It has been a while since I last posted about progress with Avogadro. I have been doing a lot of under the hood improvements which has been really frustrating at times and hard to blog about. Hey I just spent all day refactoring the Painter base class and everything still works the same as it did before! At last I have some real output and have just committed the code to the repository.
The above image is one of the first I have produced and ray traced in POV-Ray. The abstracted painter stuff seems to be working really well and the engines no longer care whether they are painting onto an OpenGL context or to a file with POV-Ray objects in it. I think this is one of the most exciting aspects of the work I have been doing - the painting code has been somewhat abstracted away from the engines allowing for multiple painter devices.
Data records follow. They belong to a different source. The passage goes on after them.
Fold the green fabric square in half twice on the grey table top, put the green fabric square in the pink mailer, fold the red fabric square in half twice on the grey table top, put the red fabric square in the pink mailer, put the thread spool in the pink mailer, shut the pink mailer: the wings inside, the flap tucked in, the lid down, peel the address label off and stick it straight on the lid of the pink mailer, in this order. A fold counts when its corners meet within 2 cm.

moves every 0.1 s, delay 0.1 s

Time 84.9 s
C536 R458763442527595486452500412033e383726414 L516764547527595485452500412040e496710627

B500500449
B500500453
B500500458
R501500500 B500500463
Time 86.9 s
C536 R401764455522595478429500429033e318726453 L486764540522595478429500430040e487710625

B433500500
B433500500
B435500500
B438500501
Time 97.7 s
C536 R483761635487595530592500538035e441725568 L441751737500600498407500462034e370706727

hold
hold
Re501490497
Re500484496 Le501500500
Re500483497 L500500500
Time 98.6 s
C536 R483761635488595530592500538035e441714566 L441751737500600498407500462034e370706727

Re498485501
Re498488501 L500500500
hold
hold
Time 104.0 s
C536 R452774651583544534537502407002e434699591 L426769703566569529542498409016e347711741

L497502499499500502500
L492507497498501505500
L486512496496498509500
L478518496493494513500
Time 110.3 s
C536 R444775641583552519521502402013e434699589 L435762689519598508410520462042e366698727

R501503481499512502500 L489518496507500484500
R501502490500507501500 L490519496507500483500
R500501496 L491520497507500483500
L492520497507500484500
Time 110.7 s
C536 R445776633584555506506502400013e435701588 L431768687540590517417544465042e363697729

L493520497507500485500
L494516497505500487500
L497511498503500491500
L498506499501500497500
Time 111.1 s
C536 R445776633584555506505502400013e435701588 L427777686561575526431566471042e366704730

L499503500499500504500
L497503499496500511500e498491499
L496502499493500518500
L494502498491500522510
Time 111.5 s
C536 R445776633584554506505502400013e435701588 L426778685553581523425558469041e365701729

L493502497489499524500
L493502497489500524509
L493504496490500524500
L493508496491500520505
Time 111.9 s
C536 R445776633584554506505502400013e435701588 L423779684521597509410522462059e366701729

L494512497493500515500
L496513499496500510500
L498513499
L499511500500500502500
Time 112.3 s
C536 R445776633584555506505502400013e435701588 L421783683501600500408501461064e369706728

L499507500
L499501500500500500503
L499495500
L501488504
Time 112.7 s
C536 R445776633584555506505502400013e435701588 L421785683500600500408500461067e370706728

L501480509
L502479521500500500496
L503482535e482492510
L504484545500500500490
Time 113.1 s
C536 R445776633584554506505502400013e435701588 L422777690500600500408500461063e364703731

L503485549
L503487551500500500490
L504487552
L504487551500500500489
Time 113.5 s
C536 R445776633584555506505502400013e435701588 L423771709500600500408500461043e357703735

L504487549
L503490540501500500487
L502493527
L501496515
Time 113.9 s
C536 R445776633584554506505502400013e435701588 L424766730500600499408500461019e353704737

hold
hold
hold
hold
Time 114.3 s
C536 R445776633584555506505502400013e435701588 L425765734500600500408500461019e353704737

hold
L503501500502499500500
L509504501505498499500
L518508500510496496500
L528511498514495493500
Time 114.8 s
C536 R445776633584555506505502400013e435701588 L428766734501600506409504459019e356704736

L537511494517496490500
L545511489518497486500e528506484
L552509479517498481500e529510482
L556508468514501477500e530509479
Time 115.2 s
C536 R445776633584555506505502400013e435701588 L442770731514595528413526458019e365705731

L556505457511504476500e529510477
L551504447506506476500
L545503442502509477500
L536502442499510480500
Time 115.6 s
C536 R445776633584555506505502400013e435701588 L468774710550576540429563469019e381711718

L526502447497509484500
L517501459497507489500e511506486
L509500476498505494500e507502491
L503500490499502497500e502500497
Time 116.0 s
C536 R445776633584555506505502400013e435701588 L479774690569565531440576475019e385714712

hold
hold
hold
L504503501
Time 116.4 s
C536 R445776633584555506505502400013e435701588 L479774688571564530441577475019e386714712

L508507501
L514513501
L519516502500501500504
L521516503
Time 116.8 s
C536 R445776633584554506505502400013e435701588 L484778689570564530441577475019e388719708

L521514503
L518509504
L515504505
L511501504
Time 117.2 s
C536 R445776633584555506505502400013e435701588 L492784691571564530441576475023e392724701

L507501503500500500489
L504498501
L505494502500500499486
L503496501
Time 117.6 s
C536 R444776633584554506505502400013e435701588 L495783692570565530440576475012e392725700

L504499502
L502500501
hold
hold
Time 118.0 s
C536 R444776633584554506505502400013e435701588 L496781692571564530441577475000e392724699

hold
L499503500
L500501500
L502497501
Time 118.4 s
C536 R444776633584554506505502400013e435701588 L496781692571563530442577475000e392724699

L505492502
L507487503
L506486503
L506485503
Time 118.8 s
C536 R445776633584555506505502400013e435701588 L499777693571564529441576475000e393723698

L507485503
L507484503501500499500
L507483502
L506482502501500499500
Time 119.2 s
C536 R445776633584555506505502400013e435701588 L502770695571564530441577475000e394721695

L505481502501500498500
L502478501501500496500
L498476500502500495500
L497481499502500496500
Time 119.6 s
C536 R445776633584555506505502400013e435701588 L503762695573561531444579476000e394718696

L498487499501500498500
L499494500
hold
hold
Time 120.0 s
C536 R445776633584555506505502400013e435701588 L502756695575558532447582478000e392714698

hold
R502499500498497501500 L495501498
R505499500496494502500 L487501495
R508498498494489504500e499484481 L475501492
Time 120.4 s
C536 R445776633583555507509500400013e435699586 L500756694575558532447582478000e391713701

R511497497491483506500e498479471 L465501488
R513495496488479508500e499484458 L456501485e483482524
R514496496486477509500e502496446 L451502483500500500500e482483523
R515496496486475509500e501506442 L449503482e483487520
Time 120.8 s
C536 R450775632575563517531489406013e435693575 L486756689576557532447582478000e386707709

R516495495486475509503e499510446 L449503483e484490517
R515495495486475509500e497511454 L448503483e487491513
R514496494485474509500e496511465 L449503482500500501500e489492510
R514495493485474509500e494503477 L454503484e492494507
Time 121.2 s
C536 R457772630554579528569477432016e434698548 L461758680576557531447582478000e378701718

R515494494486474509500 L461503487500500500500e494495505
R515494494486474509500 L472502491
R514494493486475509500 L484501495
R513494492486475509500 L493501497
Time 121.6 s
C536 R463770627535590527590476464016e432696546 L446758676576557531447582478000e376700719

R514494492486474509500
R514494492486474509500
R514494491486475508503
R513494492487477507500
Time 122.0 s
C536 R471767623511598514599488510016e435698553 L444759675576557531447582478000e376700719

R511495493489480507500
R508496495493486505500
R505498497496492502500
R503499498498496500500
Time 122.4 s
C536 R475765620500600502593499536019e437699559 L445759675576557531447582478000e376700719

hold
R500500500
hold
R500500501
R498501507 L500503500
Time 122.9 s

I haven't just been coding though. I had a lot to think about after aKademy and have been reading a great deal about Qt and API design. I have also been reading the book that Google sent me about producing open source software. One suggestion I really like and I think most projects should be using is of code review, where each commit is reviewed by other members of the project. At times I think I would find it tough to review the code of other project members but I can see how it can really improve the quality of the code and help us see what other people are doing in the project.
I need to run as it is my nephews birthday today and I am expected. Hope you like the image. The POV-Ray export is extremely rough right now and needs a lot of things to be done before I would consider it ready for prime time. The philosophy of maintaining minimal local revisions also appeals to me though and so I am trying to stick to that too. I hope to be making much nicer images soon.
Before everything hit me with the wedding and move, I had hoped to get initial SWIG wrappers for Avogadro and a simple scripting extension. The latter would make it extremely easy to handle computational modeling tasks like submitting a job to Gaussian or GAMESS or whatever, and then re-reading any output file.
Of course if Marcus or Donald or someone else implements it first, so much the better. I'm quite sure we can have good access from Ruby, Python, and Perl, much like Open Babel -- it might just not be until September at this rate.
As far as code review, it's definitely a good idea, although in practice I find adding quality comments, internal documentation, and unit tests more useful. The challenge is often not just the code review, but being able to come back to your own (or other) code weeks or months later and knowing quickly what it's supposed to do.
I certainly agree that quality code comments, internal documentation and unit tests are also useful. I attended a talk on the unit test framework available to Qt and KDE applications and saw how powerful it could be.